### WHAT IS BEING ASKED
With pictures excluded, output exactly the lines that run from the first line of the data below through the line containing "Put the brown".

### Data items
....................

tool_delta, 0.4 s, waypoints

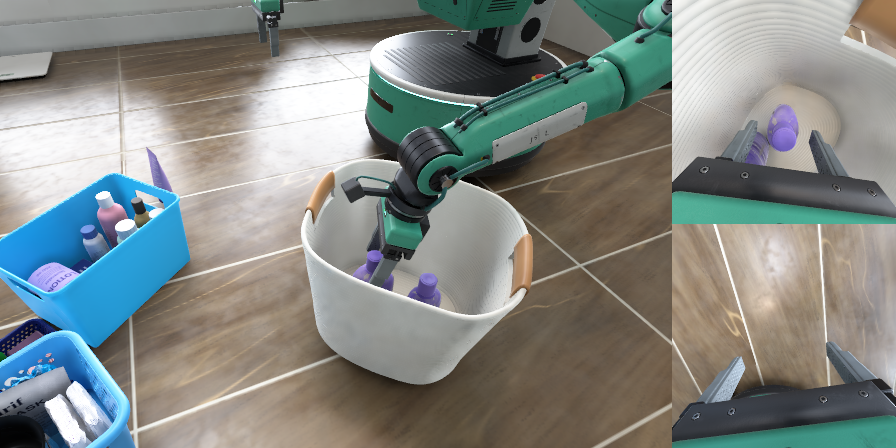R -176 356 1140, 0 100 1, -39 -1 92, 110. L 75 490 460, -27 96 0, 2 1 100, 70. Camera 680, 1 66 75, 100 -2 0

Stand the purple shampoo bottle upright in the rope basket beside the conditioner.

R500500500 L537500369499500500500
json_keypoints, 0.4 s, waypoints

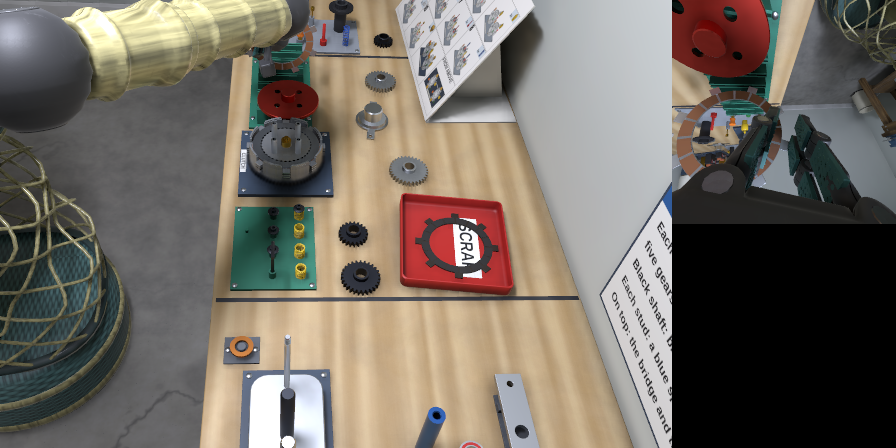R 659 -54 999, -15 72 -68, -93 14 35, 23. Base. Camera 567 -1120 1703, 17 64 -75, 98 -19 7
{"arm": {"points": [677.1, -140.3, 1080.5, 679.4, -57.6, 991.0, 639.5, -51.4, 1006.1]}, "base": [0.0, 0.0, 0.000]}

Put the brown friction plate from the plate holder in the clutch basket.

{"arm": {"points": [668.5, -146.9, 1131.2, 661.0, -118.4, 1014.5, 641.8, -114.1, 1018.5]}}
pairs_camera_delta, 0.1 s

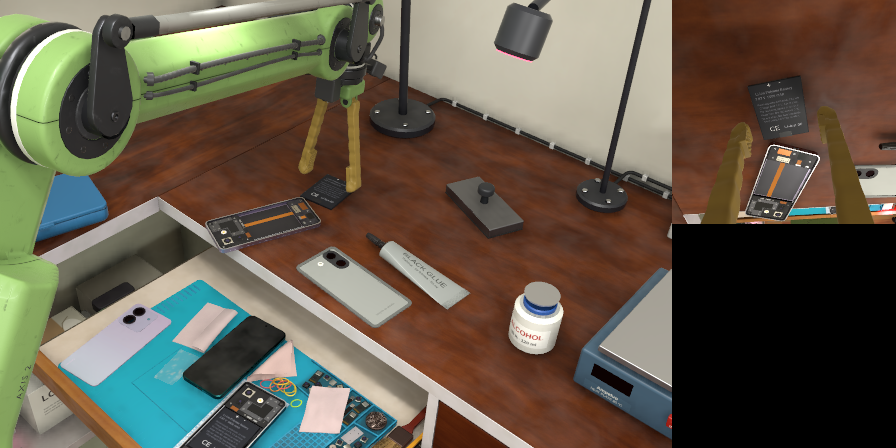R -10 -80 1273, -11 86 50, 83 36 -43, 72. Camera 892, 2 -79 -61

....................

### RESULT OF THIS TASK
tool_delta, 0.4 s, waypoints

R -176 356 1140, 0 100 1, -39 -1 92, 110. L 75 490 460, -27 96 0, 2 1 100, 70. Camera 680, 1 66 75, 100 -2 0

Stand the purple shampoo bottle upright in the rope basket beside the conditioner.

R500500500 L537500369499500500500
json_keypoints, 0.4 s, waypoints

R 659 -54 999, -15 72 -68, -93 14 35, 23. Base. Camera 567 -1120 1703, 17 64 -75, 98 -19 7
{"arm": {"points": [677.1, -140.3, 1080.5, 679.4, -57.6, 991.0, 639.5, -51.4, 1006.1]}, "base": [0.0, 0.0, 0.000]}

Put the brown friction plate from the plate holder in the clutch basket.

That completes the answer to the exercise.